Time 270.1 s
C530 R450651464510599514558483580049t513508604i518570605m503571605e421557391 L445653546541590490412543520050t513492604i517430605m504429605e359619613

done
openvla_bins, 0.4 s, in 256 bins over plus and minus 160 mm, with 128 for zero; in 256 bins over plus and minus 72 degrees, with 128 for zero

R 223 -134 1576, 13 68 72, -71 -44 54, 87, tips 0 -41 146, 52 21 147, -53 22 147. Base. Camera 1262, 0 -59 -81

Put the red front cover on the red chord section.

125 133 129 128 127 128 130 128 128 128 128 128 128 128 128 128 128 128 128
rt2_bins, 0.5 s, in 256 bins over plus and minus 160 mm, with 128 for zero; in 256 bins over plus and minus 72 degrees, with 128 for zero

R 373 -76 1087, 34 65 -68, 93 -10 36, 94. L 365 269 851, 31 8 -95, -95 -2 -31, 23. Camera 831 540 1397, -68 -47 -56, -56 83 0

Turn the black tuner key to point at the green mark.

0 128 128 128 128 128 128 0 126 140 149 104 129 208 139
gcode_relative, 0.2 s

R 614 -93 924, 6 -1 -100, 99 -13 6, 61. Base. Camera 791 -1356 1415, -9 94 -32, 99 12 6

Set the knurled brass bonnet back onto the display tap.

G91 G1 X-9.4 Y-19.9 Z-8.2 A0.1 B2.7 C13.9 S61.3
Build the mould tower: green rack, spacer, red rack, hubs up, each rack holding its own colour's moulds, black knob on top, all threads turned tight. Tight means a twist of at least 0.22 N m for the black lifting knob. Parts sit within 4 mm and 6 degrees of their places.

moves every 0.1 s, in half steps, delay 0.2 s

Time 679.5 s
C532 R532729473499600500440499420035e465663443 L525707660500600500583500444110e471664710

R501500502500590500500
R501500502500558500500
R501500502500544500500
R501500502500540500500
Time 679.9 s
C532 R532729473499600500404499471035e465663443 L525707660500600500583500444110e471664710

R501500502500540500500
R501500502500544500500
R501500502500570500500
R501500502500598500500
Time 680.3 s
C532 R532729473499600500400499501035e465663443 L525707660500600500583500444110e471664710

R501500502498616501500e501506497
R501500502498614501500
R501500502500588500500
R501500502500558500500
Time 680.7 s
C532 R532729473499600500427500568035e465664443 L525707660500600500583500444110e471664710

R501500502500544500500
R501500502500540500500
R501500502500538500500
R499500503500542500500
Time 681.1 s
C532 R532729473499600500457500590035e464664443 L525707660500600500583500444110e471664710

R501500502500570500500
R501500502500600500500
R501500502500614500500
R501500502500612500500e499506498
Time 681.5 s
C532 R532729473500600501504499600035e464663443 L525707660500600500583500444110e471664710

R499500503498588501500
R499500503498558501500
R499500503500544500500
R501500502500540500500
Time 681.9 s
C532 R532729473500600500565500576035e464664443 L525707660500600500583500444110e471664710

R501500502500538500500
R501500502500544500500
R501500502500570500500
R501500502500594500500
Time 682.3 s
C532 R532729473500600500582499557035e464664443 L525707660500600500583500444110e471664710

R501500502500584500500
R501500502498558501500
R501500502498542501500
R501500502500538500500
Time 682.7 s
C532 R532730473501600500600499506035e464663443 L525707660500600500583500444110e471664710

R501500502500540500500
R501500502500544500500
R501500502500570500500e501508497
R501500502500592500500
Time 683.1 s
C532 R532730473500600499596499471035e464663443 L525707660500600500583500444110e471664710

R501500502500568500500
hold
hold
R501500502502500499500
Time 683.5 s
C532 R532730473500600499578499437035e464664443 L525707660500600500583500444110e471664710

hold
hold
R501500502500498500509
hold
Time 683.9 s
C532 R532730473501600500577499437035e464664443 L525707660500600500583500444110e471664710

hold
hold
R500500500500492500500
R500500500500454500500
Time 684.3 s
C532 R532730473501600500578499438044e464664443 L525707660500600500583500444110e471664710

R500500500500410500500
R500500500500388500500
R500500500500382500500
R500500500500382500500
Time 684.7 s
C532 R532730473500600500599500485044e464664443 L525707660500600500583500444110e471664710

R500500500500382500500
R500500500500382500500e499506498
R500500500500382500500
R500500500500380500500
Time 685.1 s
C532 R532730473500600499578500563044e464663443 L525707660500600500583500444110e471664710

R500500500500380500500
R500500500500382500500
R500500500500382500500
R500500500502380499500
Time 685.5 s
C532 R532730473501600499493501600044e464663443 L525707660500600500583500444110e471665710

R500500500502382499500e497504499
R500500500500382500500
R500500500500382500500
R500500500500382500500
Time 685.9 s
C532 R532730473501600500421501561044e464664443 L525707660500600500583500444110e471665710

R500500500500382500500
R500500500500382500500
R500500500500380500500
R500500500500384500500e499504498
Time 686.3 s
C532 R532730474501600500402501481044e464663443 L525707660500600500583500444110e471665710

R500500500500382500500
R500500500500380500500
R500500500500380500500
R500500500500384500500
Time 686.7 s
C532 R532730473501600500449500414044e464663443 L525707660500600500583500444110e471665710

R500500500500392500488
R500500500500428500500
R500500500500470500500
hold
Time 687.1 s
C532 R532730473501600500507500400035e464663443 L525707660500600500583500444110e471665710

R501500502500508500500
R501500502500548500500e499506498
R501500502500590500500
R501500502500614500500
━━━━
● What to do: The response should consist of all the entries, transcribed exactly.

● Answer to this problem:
Time 270.1 s
C530 R450651464510599514558483580049t513508604i518570605m503571605e421557391 L445653546541590490412543520050t513492604i517430605m504429605e359619613

done
openvla_bins, 0.4 s, in 256 bins over plus and minus 160 mm, with 128 for zero; in 256 bins over plus and minus 72 degrees, with 128 for zero

R 223 -134 1576, 13 68 72, -71 -44 54, 87, tips 0 -41 146, 52 21 147, -53 22 147. Base. Camera 1262, 0 -59 -81

Put the red front cover on the red chord section.

125 133 129 128 127 128 130 128 128 128 128 128 128 128 128 128 128 128 128
rt2_bins, 0.5 s, in 256 bins over plus and minus 160 mm, with 128 for zero; in 256 bins over plus and minus 72 degrees, with 128 for zero

R 373 -76 1087, 34 65 -68, 93 -10 36, 94. L 365 269 851, 31 8 -95, -95 -2 -31, 23. Camera 831 540 1397, -68 -47 -56, -56 83 0

Turn the black tuner key to point at the green mark.

0 128 128 128 128 128 128 0 126 140 149 104 129 208 139
gcode_relative, 0.2 s

R 614 -93 924, 6 -1 -100, 99 -13 6, 61. Base. Camera 791 -1356 1415, -9 94 -32, 99 12 6

Set the knurled brass bonnet back onto the display tap.

G91 G1 X-9.4 Y-19.9 Z-8.2 A0.1 B2.7 C13.9 S61.3
Build the mould tower: green rack, spacer, red rack, hubs up, each rack holding its own colour's moulds, black knob on top, all threads turned tight. Tight means a twist of at least 0.22 N m for the black lifting knob. Parts sit within 4 mm and 6 degrees of their places.

moves every 0.1 s, in half steps, delay 0.2 s

Time 679.5 s
C532 R532729473499600500440499420035e465663443 L525707660500600500583500444110e471664710

R501500502500590500500
R501500502500558500500
R501500502500544500500
R501500502500540500500
Time 679.9 s
C532 R532729473499600500404499471035e465663443 L525707660500600500583500444110e471664710

R501500502500540500500
R501500502500544500500
R501500502500570500500
R501500502500598500500
Time 680.3 s
C532 R532729473499600500400499501035e465663443 L525707660500600500583500444110e471664710

R501500502498616501500e501506497
R501500502498614501500
R501500502500588500500
R501500502500558500500
Time 680.7 s
C532 R532729473499600500427500568035e465664443 L525707660500600500583500444110e471664710

R501500502500544500500
R501500502500540500500
R501500502500538500500
R499500503500542500500
Time 681.1 s
C532 R532729473499600500457500590035e464664443 L525707660500600500583500444110e471664710

R501500502500570500500
R501500502500600500500
R501500502500614500500
R501500502500612500500e499506498
Time 681.5 s
C532 R532729473500600501504499600035e464663443 L525707660500600500583500444110e471664710

R499500503498588501500
R499500503498558501500
R499500503500544500500
R501500502500540500500
Time 681.9 s
C532 R532729473500600500565500576035e464664443 L525707660500600500583500444110e471664710

R501500502500538500500
R501500502500544500500
R501500502500570500500
R501500502500594500500
Time 682.3 s
C532 R532729473500600500582499557035e464664443 L525707660500600500583500444110e471664710

R501500502500584500500
R501500502498558501500
R501500502498542501500
R501500502500538500500
Time 682.7 s
C532 R532730473501600500600499506035e464663443 L525707660500600500583500444110e471664710

R501500502500540500500
R501500502500544500500
R501500502500570500500e501508497
R501500502500592500500
Time 683.1 s
C532 R532730473500600499596499471035e464663443 L525707660500600500583500444110e471664710

R501500502500568500500
hold
hold
R501500502502500499500
Time 683.5 s
C532 R532730473500600499578499437035e464664443 L525707660500600500583500444110e471664710

hold
hold
R501500502500498500509
hold
Time 683.9 s
C532 R532730473501600500577499437035e464664443 L525707660500600500583500444110e471664710

hold
hold
R500500500500492500500
R500500500500454500500
Time 684.3 s
C532 R532730473501600500578499438044e464664443 L525707660500600500583500444110e471664710

R500500500500410500500
R500500500500388500500
R500500500500382500500
R500500500500382500500
Time 684.7 s
C532 R532730473500600500599500485044e464664443 L525707660500600500583500444110e471664710

R500500500500382500500
R500500500500382500500e499506498
R500500500500382500500
R500500500500380500500
Time 685.1 s
C532 R532730473500600499578500563044e464663443 L525707660500600500583500444110e471664710

R500500500500380500500
R500500500500382500500
R500500500500382500500
R500500500502380499500
Time 685.5 s
C532 R532730473501600499493501600044e464663443 L525707660500600500583500444110e471665710

R500500500502382499500e497504499
R500500500500382500500
R500500500500382500500
R500500500500382500500
Time 685.9 s
C532 R532730473501600500421501561044e464664443 L525707660500600500583500444110e471665710

R500500500500382500500
R500500500500382500500
R500500500500380500500
R500500500500384500500e499504498
Time 686.3 s
C532 R532730474501600500402501481044e464663443 L525707660500600500583500444110e471665710

R500500500500382500500
R500500500500380500500
R500500500500380500500
R500500500500384500500
Time 686.7 s
C532 R532730473501600500449500414044e464663443 L525707660500600500583500444110e471665710

R500500500500392500488
R500500500500428500500
R500500500500470500500
hold
Time 687.1 s
C532 R532730473501600500507500400035e464663443 L525707660500600500583500444110e471665710

R501500502500508500500
R501500502500548500500e499506498
R501500502500590500500
R501500502500614500500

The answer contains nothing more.